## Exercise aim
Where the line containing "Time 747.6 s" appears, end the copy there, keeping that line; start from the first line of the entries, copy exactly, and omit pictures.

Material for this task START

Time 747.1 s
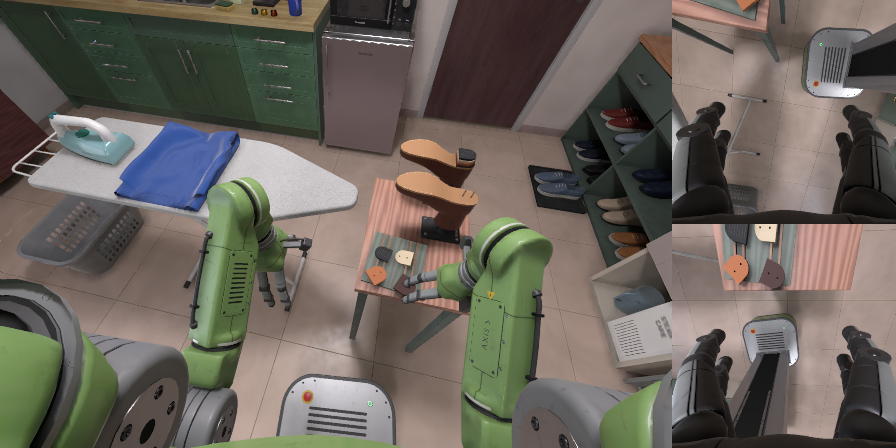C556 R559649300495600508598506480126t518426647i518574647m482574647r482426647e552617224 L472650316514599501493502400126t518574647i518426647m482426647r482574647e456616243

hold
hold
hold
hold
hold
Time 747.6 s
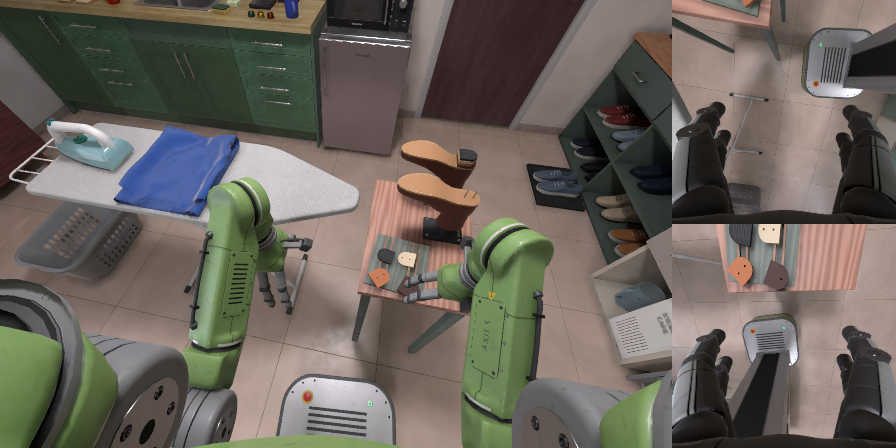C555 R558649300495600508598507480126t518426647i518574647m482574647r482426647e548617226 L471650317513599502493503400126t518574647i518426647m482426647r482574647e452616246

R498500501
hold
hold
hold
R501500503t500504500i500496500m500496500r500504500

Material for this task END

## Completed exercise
Time 747.1 s
C556 R559649300495600508598506480126t518426647i518574647m482574647r482426647e552617224 L472650316514599501493502400126t518574647i518426647m482426647r482574647e456616243

hold
hold
hold
hold
hold
Time 747.6 s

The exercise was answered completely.